これはなに
WindowsのマシンでHDDなどのデバイス/ストレージをXFS形式でフォーマットする手順を示すもの。 WindowsのマシンでUbuntuを起動し、Ubuntuでフォーマットする。
はじめに
UbuntuなどLinuxマシンがあるなら、ここで説明する回りくどい方法は必要ない。
必要なもの
- Windows 11(またはWindows 10)が起動するPC
- 3GB以上の空のUSBメモリ
- フォーマットしたいデバイス
- Windowsマシンの管理者権限
環境
- Windows 11 22H2
- Rufus 3.21
流れ
- フォーマットしたいデバイス内のデータをバックアップする
- WindowsのマシンでUbuntuのUSBブートメディアを作る
- WindowsのマシンでUbuntuをUSBメモリから起動する
- UbuntuでデバイスをXFSにフォーマットする
フォーマットしたいデバイス内のデータをバックアップする
フォーマットすると、フォーマットされたデバイス内のデータはすべて消去されてしまう。 そのため、必ず内部データはすべてバックアップしておく。
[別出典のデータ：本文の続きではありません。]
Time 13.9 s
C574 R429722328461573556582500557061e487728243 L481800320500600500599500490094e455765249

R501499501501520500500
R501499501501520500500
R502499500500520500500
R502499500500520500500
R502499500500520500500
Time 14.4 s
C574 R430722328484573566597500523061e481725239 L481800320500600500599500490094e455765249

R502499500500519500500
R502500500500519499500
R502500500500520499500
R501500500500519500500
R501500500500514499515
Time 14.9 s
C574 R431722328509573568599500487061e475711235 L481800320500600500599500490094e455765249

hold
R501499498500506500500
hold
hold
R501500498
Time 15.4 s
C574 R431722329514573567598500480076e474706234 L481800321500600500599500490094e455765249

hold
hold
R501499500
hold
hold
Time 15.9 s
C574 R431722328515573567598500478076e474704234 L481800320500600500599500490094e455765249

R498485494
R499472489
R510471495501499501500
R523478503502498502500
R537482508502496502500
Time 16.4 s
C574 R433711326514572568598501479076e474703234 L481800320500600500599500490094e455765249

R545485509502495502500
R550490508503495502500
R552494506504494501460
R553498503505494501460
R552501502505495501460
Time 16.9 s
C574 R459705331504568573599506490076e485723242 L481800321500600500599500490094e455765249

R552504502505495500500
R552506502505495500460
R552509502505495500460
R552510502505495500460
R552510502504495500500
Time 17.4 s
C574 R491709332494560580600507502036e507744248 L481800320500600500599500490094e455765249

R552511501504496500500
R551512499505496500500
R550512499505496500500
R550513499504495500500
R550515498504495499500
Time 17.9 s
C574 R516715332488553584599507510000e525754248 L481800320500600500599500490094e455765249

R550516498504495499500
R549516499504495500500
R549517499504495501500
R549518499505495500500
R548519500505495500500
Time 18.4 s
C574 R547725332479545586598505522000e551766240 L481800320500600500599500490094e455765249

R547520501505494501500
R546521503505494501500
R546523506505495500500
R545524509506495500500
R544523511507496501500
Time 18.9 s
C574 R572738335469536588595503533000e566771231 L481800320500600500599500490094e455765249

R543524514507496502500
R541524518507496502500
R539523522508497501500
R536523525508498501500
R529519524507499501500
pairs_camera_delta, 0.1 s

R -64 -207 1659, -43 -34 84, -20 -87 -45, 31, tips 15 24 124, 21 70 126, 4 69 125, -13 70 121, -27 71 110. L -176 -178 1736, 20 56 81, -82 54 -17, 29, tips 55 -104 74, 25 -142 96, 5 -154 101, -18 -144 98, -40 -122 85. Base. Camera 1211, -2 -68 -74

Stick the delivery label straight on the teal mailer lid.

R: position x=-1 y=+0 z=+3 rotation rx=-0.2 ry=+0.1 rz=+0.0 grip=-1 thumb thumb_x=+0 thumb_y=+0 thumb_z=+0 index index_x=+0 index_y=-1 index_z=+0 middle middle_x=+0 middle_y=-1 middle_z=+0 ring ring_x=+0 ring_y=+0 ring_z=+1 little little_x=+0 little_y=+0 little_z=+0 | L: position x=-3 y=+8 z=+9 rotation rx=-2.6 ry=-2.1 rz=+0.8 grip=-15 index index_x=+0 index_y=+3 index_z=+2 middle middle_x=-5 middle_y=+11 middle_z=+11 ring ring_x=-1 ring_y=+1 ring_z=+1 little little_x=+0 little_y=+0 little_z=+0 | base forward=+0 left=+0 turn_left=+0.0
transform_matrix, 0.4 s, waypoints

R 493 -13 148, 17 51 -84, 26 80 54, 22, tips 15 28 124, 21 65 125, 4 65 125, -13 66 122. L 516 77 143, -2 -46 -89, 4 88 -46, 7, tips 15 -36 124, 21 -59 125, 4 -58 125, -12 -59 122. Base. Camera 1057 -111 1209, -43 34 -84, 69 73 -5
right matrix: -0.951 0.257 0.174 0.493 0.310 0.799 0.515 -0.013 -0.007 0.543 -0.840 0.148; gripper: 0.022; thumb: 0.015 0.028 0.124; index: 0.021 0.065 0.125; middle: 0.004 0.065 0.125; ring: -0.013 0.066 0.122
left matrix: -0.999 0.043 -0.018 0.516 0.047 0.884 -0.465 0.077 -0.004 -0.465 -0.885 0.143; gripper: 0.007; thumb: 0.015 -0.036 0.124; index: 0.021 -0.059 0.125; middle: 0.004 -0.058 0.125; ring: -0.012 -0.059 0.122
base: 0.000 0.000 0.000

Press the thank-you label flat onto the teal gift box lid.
WindowsのマシンでUbuntuのUSBブートメディアを作る
UbuntuのUSB起動ドライブを作り、UbuntuをUSBメモリから起動できるようにする。
まず、Ubuntu Japanese Teamの公式サイト から、入れたいOSのISOイメージファイルをWindowsマシンにダウンロードする。 言語を日本語にしたいなら日本語Remixイメージ のほうがよい。 なぜなら、日本語Remixイメージは、はじめから日本語をサポートするように構成されているためである。 今回は日本語RemixイメージのUbuntu 20.04.1 LTSをダウンロードした。
次に、ダウンロードしたISOイメージファイルをUSBメモリに書き込むためのソフトウェアをダウンロード/インストールする。 今回はRufus を利用する1。 インストール版とポータブル版があるが、今回はインストールが不要なポータブル版を利用した。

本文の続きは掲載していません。